Diary of Charles Francis Adams, volume 5

Tuesday. 12th.

Thursday. 14th.

360 Wednesday. 13th. CFA

1834-08-13

Wednesday. 13th. CFA
Wednesday. 13th.
Medford

My child is this day three years old. May God bless her and preserve her. I returned to town after breakfast.

The Community seemed to be in great agitation and alarm, nothing else being talked about but the outrage. Yet no clue seems to have been afforded to solve the mystery. The prejudices against the Institution appear to be very general in the County and the act to have resulted from the coarse prejudices of the ignorant and little principled. These repeated outrages in our Country are alarming indications of our condition. The idea that justice must be done by direct violence is becoming familiar to all and the lower part of the population are the persons who think themselves perfectly fitted to administer it. Soon there will be no toleration of any expression of opinion contrary to the popular one. This is the freedom of America. Heavens! what a thought—That man can not be trusted with power. I am afraid it is so.

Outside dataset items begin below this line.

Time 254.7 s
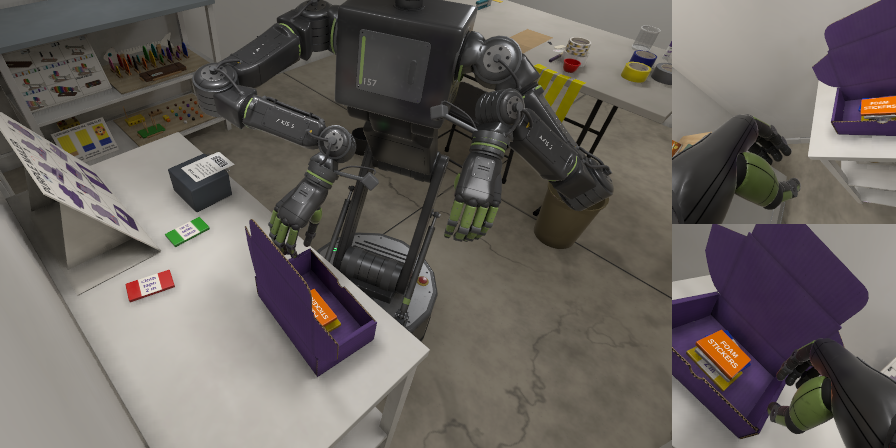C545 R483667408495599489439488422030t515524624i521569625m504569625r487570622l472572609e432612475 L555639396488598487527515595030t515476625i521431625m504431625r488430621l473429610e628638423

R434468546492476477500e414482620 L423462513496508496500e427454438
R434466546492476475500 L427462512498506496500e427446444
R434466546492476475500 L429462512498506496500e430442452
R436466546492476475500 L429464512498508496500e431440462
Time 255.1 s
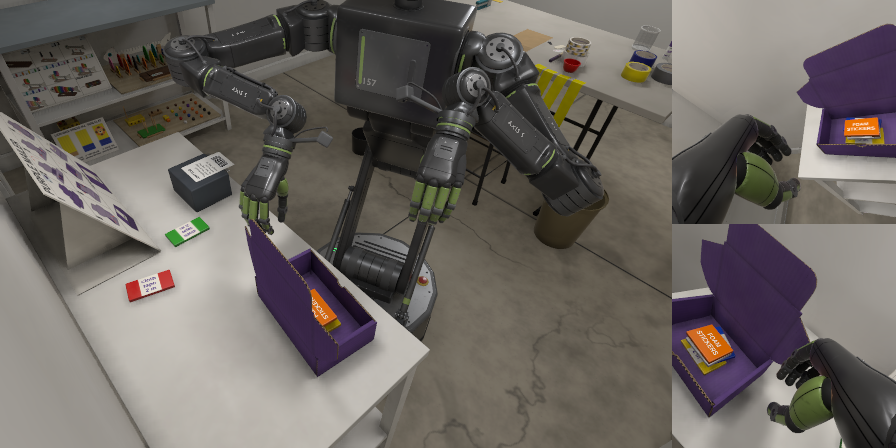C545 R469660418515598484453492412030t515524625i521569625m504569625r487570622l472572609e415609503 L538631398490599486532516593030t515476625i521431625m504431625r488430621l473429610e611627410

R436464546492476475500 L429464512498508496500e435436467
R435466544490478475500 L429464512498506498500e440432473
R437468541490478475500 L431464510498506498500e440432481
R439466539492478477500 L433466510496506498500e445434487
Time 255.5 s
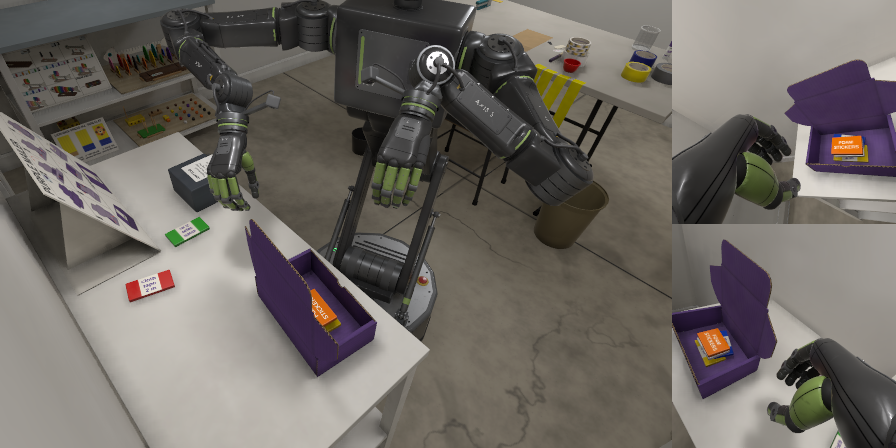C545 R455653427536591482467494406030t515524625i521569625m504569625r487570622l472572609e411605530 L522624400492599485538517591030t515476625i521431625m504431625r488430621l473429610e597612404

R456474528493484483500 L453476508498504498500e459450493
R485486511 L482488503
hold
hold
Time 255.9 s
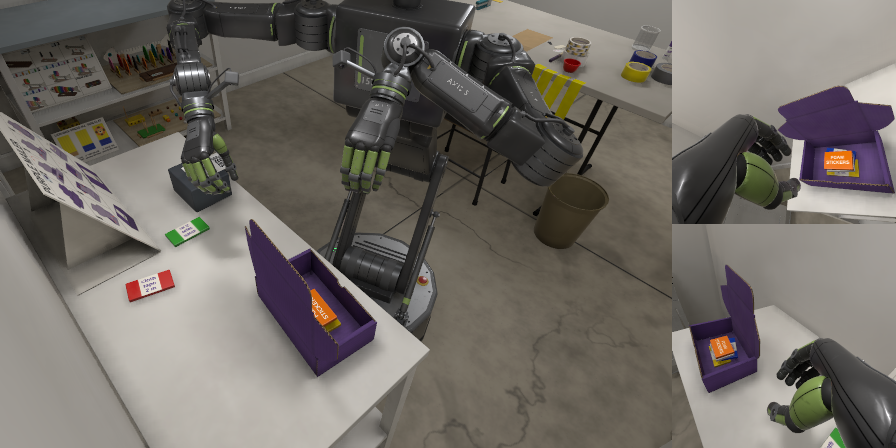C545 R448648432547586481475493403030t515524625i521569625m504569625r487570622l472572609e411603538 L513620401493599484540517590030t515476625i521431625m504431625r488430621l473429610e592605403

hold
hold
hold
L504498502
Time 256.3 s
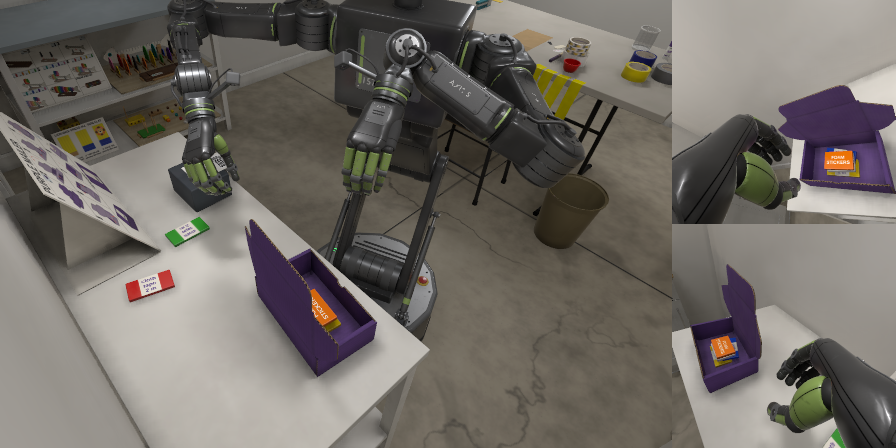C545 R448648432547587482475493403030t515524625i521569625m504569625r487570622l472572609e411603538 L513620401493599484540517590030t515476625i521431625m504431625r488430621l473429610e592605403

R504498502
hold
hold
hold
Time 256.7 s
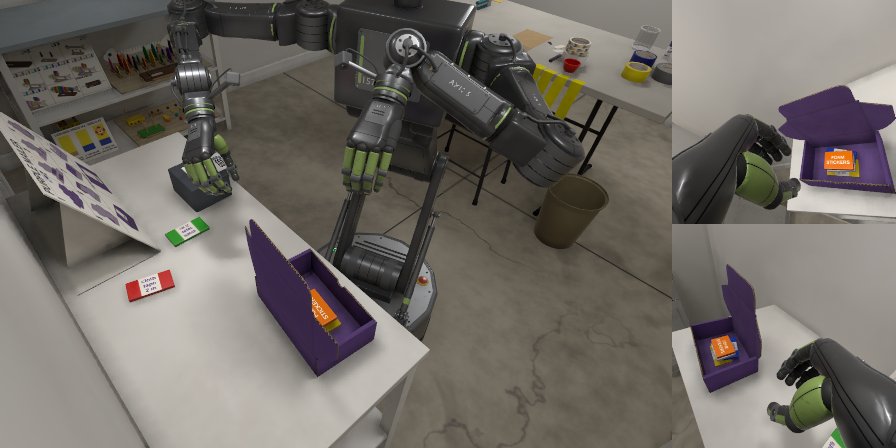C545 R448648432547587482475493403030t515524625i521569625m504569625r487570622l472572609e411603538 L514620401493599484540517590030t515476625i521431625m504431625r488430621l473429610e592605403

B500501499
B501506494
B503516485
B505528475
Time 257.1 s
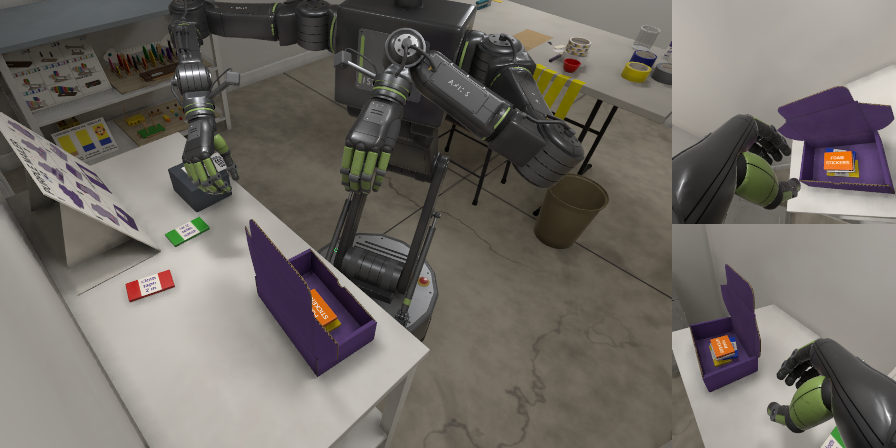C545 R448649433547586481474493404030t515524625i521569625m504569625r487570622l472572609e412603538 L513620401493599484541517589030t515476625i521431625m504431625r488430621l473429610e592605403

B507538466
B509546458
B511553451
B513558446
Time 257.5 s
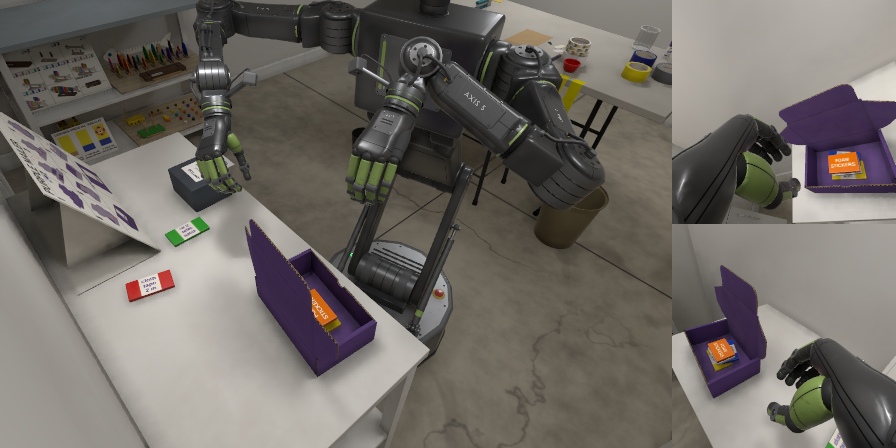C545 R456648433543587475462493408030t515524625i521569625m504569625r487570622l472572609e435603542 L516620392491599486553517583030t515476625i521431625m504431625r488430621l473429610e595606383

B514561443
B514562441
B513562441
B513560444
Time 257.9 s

Much engaged in Commissions. To Medford to dine. Afternoon. Company, Commodore Hull, Mr. Goldsborough of the Navy board and a Mr. Cumming from Georgia.1 The two former I knew in Washington. Quiet evening, read the third volume of Puckler Muskau. Amusing enough.

1.

On Commodore Isaac Hull, see vol. 2:130. C. W. Goldsborough was secretary of the Navy Board ( Mass. Register, 1833, p. 212). Mr. Cumming of Georgia may have been the Col. William Cumming, partisan of W. H. Crawford, who fought a duel with George McDuffie, Calhoun’s protégé, in 1822 (JQA, Memoirs , 6:76; DAB , under McDuffie), or perhaps Alfred Cumming, later the territorial governor of Utah ( DAB ).